When it comes to style, Adrian Azodi has always been of the view that if you can't find quite what you like, make it yourself. And if you like what you've made, make some more. Because it's fairly certain that if you like it, others will too. Not the whole world, but enough people who share a similar style sensibility. That, in a nutshell, is the genesis of a very dapper collection of men's accessories that goes under the name of Monsieur Fox. It's as stylish and witty as the name suggests, with fox-head cufflinks and paw-printed silk scarves and pocket squares.

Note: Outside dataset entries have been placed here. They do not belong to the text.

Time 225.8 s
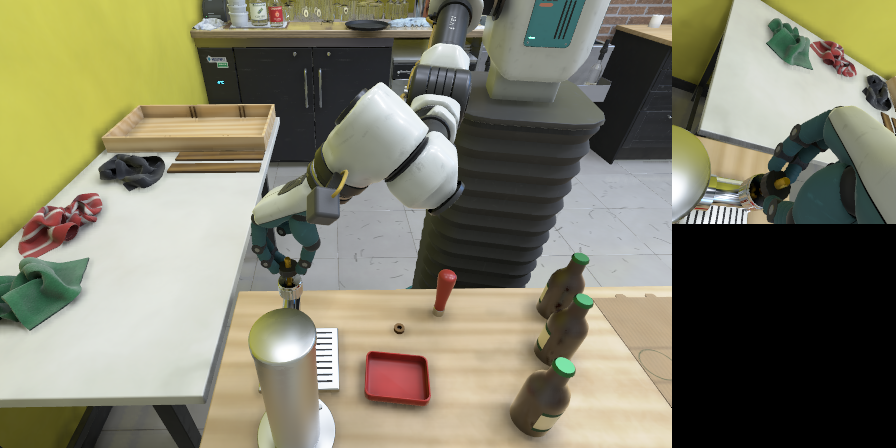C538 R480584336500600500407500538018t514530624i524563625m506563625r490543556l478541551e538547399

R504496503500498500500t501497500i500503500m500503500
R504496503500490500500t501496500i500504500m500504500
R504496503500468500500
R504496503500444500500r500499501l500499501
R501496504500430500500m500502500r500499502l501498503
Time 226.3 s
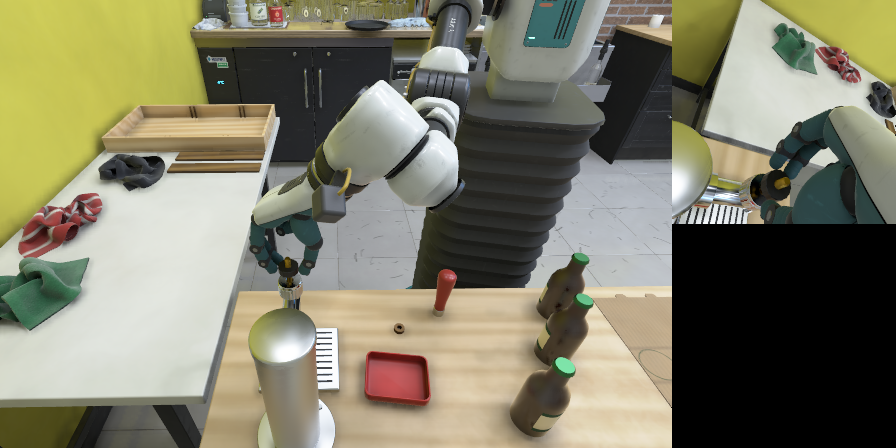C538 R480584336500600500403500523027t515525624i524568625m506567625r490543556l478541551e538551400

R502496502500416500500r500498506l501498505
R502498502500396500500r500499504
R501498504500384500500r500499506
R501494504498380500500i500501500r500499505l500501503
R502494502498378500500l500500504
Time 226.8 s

With a successful career in the oil and gas industry and a love of all things sartorial, Adrian says that back home in Boston he "tried a few ways to start some kind of clothing project". But it was being posted to Dubai gave him the opportunity to dive in deeper: "Here, I saw straight away that there was access to a lot of resources not available in the US." He began by focusing on high-quality blazers and shirts, with the accessories just a sideline but, he says, "I realised that, with no tailoring knowledge myself, I risked making a lot of mistakes." Meeting Dubai-based jewellery designer Clare Pardoe proved to be the catalyst for Monsieur Fox, which made its debut in the VIP Room at the recent Abu Dhabi Grand Prix. Not a bad start. "That was through a contact of Clare's," says Azodi. "And, just as importantly, it gave us a target to work to. It was good to have a deadline."

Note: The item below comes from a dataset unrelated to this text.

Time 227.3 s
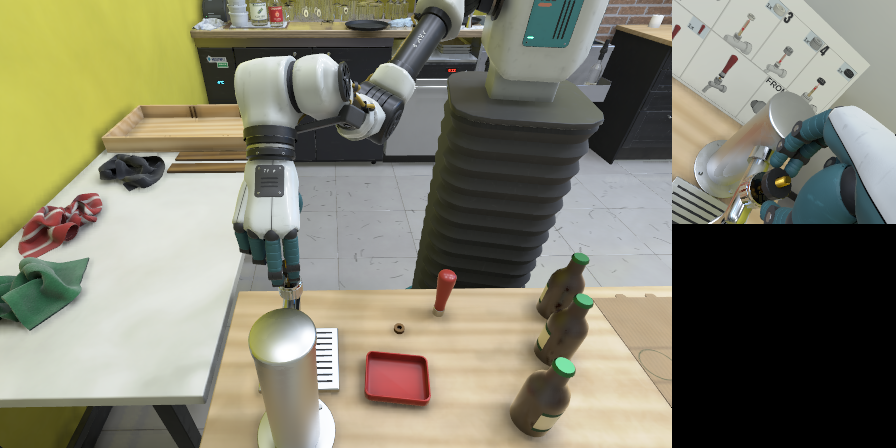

At centre stage were the cufflinks - the fox heads with suitably beady eyes and what could almost be taken for a rakish grin. That's the default look of a real fox, of course, and couldn't be better suited to Azodi's approach: his conversation is peppered with the words irreverence, humour and panache. It also helps that the fox was a huge trend this season, but jewellery for men? Cufflinks? Isn't this a bit surprising from a man who says that he was never a great fan of double cuffs, finding them "ungainly". He laughs: "I have always liked clothing that is rather classical, European but has an exuberance, an unexpected twist. I'm also a big fan of heritage and craftsmanship. The accessories embody all of that."
As for the very fine line beyond which men's 'jewellery' must never stray, he says, "There's not much around in the market that's fun and also well crafted; even from the high-end designer names most of what you see is fairly bland and unimaginative. It's not bad, just not interesting. In my view, if you're going to spend a certain amount you will want something that has had more thought and care put into it, not a piece that has been milled by a machine." The chances are that you'll also want a piece with a dash of originality - that says something about you. Something along the lines of Azodi's favourite saying, perhaps? "Mischief is more easily forgiven when it is well dressed."